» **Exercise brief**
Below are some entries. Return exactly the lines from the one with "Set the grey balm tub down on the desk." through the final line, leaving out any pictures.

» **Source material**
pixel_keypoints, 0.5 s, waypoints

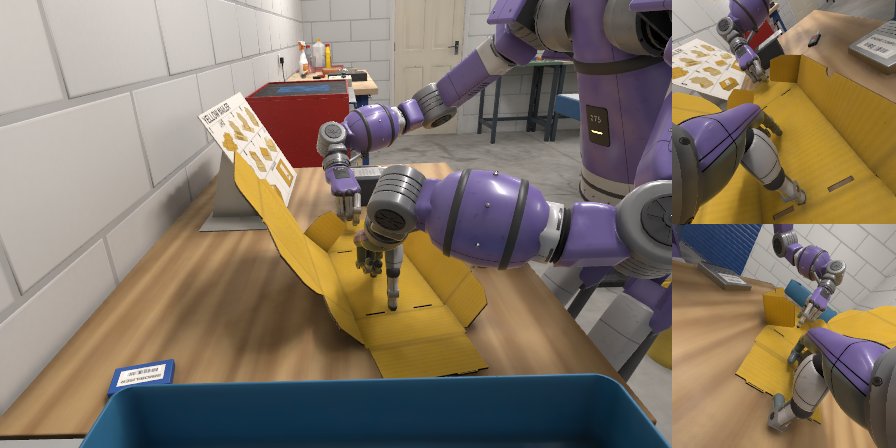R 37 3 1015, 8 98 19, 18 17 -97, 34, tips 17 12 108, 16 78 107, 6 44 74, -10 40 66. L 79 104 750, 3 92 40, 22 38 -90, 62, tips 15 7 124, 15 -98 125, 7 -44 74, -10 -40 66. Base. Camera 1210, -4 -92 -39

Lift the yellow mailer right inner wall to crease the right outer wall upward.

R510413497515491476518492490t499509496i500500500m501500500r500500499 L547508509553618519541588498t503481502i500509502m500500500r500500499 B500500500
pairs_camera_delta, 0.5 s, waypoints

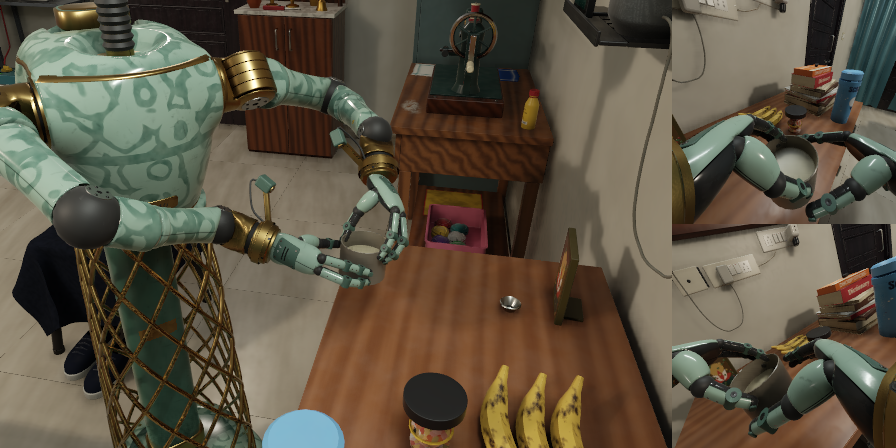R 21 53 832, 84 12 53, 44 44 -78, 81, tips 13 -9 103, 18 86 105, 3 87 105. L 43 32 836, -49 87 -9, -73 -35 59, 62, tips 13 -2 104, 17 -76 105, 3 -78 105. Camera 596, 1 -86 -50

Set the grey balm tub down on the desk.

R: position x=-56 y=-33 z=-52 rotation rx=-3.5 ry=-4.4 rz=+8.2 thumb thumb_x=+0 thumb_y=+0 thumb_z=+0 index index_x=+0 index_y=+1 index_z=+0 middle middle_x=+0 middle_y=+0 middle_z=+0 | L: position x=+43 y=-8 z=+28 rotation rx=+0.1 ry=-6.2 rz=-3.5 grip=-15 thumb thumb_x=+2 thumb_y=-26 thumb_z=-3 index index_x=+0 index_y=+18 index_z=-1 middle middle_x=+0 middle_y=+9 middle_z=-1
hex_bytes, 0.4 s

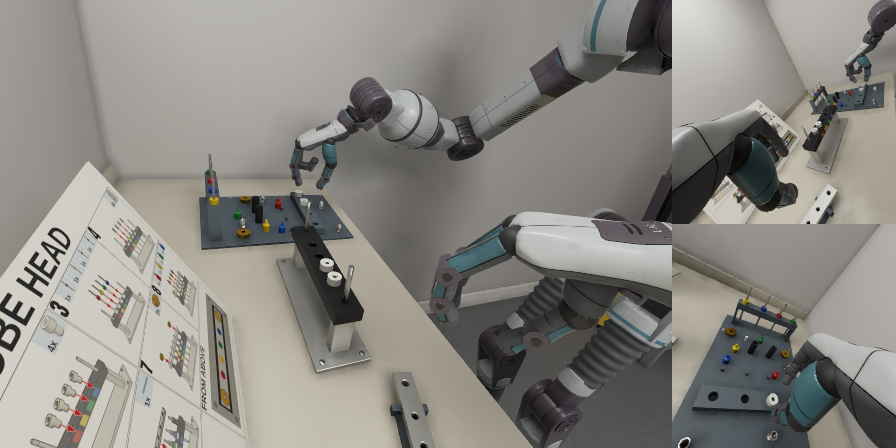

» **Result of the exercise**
Set the grey balm tub down on the desk.

R: position x=-56 y=-33 z=-52 rotation rx=-3.5 ry=-4.4 rz=+8.2 thumb thumb_x=+0 thumb_y=+0 thumb_z=+0 index index_x=+0 index_y=+1 index_z=+0 middle middle_x=+0 middle_y=+0 middle_z=+0 | L: position x=+43 y=-8 z=+28 rotation rx=+0.1 ry=-6.2 rz=-3.5 grip=-15 thumb thumb_x=+2 thumb_y=-26 thumb_z=-3 index index_x=+0 index_y=+18 index_z=-1 middle middle_x=+0 middle_y=+9 middle_z=-1
hex_bytes, 0.4 s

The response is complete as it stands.